How dare you. How dare you point the finger in our direction. Don't pretend that you've exercised smart money and economic choices since the beginning of time. Don't pretend that we've never patronized your business and companies as American citizens. How dare you tell us that you 'told us so'. Really, how can you? How about you stop ganging up on us and help us through this horrible horrible time just as we've done for you in the past. Don't punish and blame the American taxpayer for what our goofy President has managed to do. Yes, we may have elected him into two terms. But don't forget the 48% of us that didn't and voted for the Democratic candidate. Don't forget about those of us who weren't old enough to exercise our voting rights, but are now taxpayers. Don't you dare penalize us for going against the grain in the first place and then generalize us into a population of irresponsibility.
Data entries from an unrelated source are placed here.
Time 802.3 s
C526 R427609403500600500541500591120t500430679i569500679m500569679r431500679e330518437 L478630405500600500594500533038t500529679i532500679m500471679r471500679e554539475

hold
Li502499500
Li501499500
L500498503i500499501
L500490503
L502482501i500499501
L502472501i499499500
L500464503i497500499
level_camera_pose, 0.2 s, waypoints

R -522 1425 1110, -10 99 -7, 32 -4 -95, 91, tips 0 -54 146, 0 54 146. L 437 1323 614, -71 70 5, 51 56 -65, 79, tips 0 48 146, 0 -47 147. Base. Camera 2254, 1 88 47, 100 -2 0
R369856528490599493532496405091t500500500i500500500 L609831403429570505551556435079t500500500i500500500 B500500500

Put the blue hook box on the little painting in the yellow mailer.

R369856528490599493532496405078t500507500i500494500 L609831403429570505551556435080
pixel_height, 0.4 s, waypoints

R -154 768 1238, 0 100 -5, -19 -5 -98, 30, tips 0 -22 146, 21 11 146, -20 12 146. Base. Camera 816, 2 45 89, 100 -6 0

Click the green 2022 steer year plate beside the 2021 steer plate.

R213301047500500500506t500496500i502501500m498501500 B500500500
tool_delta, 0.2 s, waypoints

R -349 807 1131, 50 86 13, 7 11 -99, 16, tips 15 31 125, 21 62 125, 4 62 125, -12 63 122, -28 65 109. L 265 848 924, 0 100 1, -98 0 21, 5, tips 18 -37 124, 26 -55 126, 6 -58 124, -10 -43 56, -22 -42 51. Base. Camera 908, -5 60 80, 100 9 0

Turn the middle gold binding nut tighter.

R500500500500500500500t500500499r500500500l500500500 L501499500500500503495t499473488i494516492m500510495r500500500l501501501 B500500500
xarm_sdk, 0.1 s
I'm sure you're wondering why the title of this blog is a clean bathroom. It's mostly metaphorical. I'm a writer - get used to it.

Last night, I started to realize that my life isn't going to be as wonderful as I think upon my return to the states. I really missed my friends and my family last night after talking to them and realizing how much I wished I could be with them. I became frustrated to the point that I couldn't even pay attention to the TV anymore; I couldn't even write about how I was feeling; and I sure as hell didn't want to talk about it with anyone back home. So - I cleaned the bathroom. I started with the tiles on the shower wall. I scrubbed and scrubbed until there was no reason to do any more. Then I moved to the tub, which just took a quick spritz of cleaner and a light scrubbing with the sponge. Then, I moved on to the floor. Instead of mopping, I used a sponge and got down on my hands and knees to make sure it was clean. I moved across the floor and scrubbed the corners. Finally, I got to the toilet. The worst part. We hadn't cleaned the toilet since we first got here, and although we don't use it often, it had somehow gotten to be pretty disgusting. I'll spare you of the details, but remember, this is all a metaphor. I left the toilet squeaky clean for the time being. As I stood up to examine the bathroom in all its clean glory, I admired the stainless steel faucets and the shiny porcelain that I had just put my sweat and tears into. It was one of the most beautiful things I'd ever seen and I couldn't wait to get in there and use it now that it was cleaned out. However, to close this metaphor, I realized that I'd eventually be back in this position again - we'd use the bathroom irresponsibly, letting water drip on the floor, using the toilet - and eventually, we'd have to clean it up again. Just a simple, normal, regular cycle.